4. Всего выдано 200 таких заданий по 100 наблюдений в каждой. Задачи будут передаваться туркерам таким образом, чтобы максимизировать полноту наблюдений, т.е. мы хотели, чтобы задача 1 была полностью выполнена разными туркерами, прежде чем переходить к следующей задаче и так далее. Риск здесь заключался в том, что если бы все задачи были доступны для туркеров, у нас не было бы надежных показателей, поскольку туркер 1 начал бы задачу № 10, а туркер 2 начал бы задачу № 103 и так далее, затрудняя расчет IAA.

5. Туркеры пометили основной набор данных из 19 980 (20 000–20) в последовательности из 100 наблюдений, и мы будем отслеживать метрику IAA для каждого туркера. Если какой-либо индекс IAA Туркера упадет слишком низко, написанный нами код исключит их из тегирования для нас.

6. Мы также отслеживали, насколько хорошо туркеры справились с несколькими наблюдениями, которые наша команда предварительно пометила, чтобы гарантировать, что туркеры не сбились с пути коллективно, поскольку метрика IAA отслеживает корреляцию, а не правильность.

7. После того, как вся задача будет выполнена, мы будем повышать определенных рабочих до мастеров, которым не требуется проходить квалификационные тесты в следующий раз, когда мы будем делать теги. Здесь можно даже расширить, чтобы увеличить количество голосов этих Тюркеров при расчете IAA.

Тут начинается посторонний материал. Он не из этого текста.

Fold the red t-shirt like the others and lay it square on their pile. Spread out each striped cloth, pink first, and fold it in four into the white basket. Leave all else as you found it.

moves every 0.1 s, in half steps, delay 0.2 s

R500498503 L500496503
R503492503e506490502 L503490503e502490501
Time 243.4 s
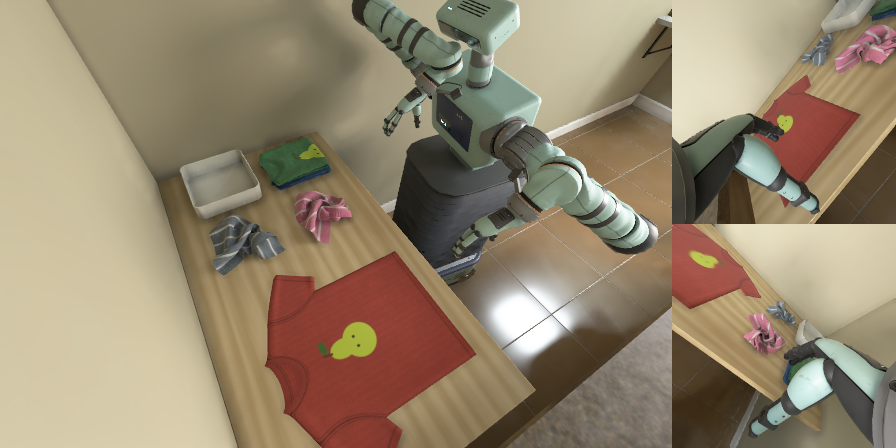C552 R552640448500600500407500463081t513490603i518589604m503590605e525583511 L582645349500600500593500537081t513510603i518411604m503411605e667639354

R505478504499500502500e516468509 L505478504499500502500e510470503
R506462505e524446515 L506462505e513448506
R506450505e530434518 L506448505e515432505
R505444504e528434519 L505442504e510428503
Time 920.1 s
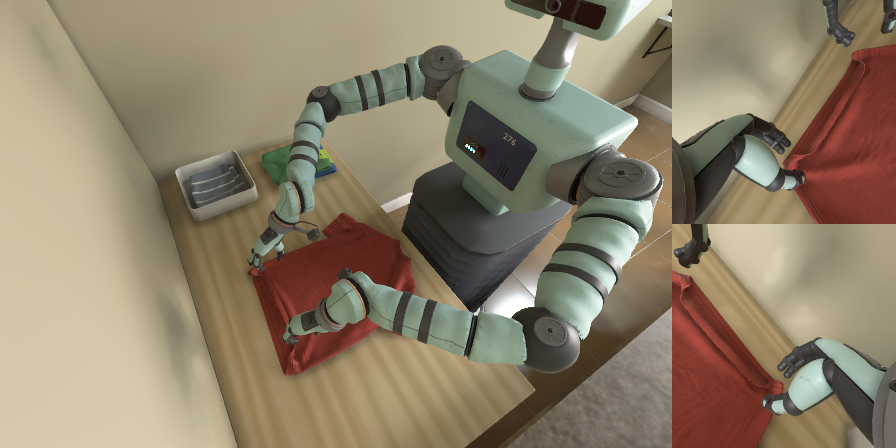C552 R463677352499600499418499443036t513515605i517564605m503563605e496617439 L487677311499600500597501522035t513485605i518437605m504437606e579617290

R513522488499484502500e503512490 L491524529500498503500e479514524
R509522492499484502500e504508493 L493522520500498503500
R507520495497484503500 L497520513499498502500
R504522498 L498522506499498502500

Система, которую я описал выше, была построена нами и полностью использует API-интерфейсы AWS MTurk, и нам не нужно беспокоиться о том, что тегеры станут ленивыми и начнут случайную маркировку данных, поскольку они будут автоматически удалены из пула.

Заключение

В команде специалистов по обработке данных нам часто требуются маркированные данные. Наличие автоматизированного способа приема на работу краудсорсинговых работников, предоставление этикетировщикам возможности автоматизированной оценки и мониторинга производительности очень важно для современных команд искусственного интеллекта. Некоторые из этих принципов даже используются в программировании данных, где функции маркировки можно рассматривать как отдельных рабочих, а дискриминатор пытается различить, какие функции маркировки выполняют, а какие нет.

Если вы заинтересованы в создании собственной автоматизированной системы краудсорсинга с API, напишите мне, и мы сможем купить е-кофе ☕️ 👍.